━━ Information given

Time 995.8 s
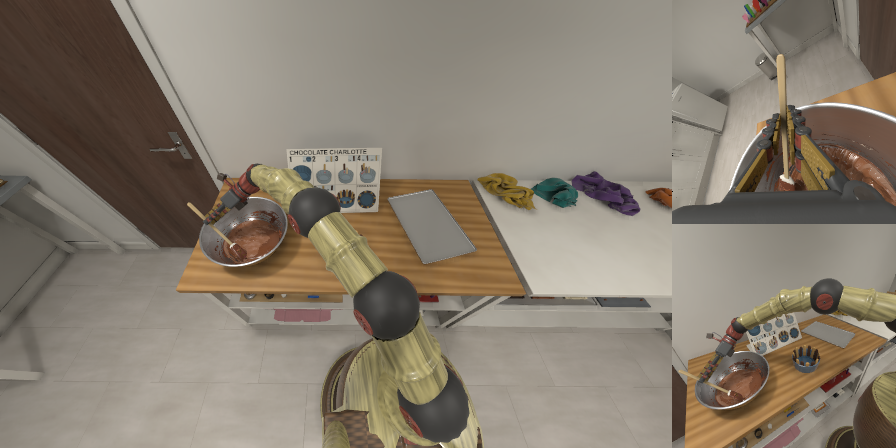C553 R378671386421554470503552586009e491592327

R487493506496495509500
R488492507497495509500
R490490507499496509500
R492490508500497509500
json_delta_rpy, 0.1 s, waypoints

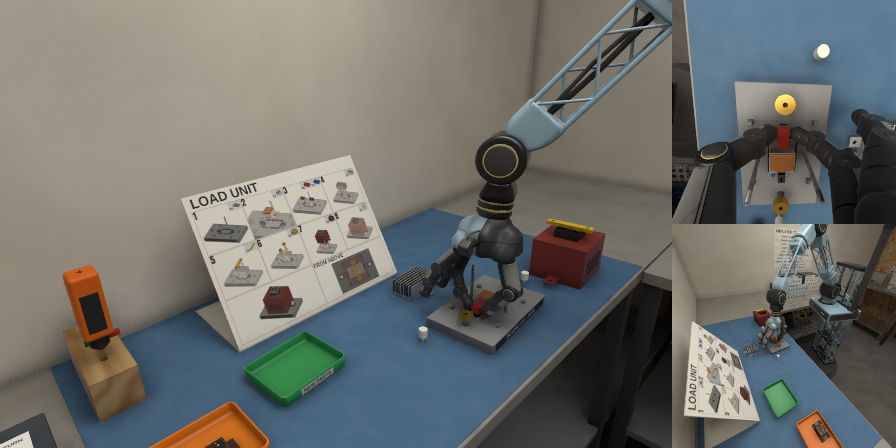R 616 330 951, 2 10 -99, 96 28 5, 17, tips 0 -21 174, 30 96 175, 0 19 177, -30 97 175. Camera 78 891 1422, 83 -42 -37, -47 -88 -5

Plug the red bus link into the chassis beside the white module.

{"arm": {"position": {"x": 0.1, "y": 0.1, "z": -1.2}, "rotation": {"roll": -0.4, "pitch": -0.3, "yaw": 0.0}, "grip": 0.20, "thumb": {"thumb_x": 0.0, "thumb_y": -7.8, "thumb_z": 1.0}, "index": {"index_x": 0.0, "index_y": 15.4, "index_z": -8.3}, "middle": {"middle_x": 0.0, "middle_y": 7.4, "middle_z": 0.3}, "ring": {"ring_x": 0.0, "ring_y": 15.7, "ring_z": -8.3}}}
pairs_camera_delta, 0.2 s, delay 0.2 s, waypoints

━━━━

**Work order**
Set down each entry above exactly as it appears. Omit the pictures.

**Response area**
Time 995.8 s
C553 R378671386421554470503552586009e491592327

R487493506496495509500
R488492507497495509500
R490490507499496509500
R492490508500497509500
json_delta_rpy, 0.1 s, waypoints

R 616 330 951, 2 10 -99, 96 28 5, 17, tips 0 -21 174, 30 96 175, 0 19 177, -30 97 175. Camera 78 891 1422, 83 -42 -37, -47 -88 -5

Plug the red bus link into the chassis beside the white module.

{"arm": {"position": {"x": 0.1, "y": 0.1, "z": -1.2}, "rotation": {"roll": -0.4, "pitch": -0.3, "yaw": 0.0}, "grip": 0.20, "thumb": {"thumb_x": 0.0, "thumb_y": -7.8, "thumb_z": 1.0}, "index": {"index_x": 0.0, "index_y": 15.4, "index_z": -8.3}, "middle": {"middle_x": 0.0, "middle_y": 7.4, "middle_z": 0.3}, "ring": {"ring_x": 0.0, "ring_y": 15.7, "ring_z": -8.3}}}
pairs_camera_delta, 0.2 s, delay 0.2 s, waypoints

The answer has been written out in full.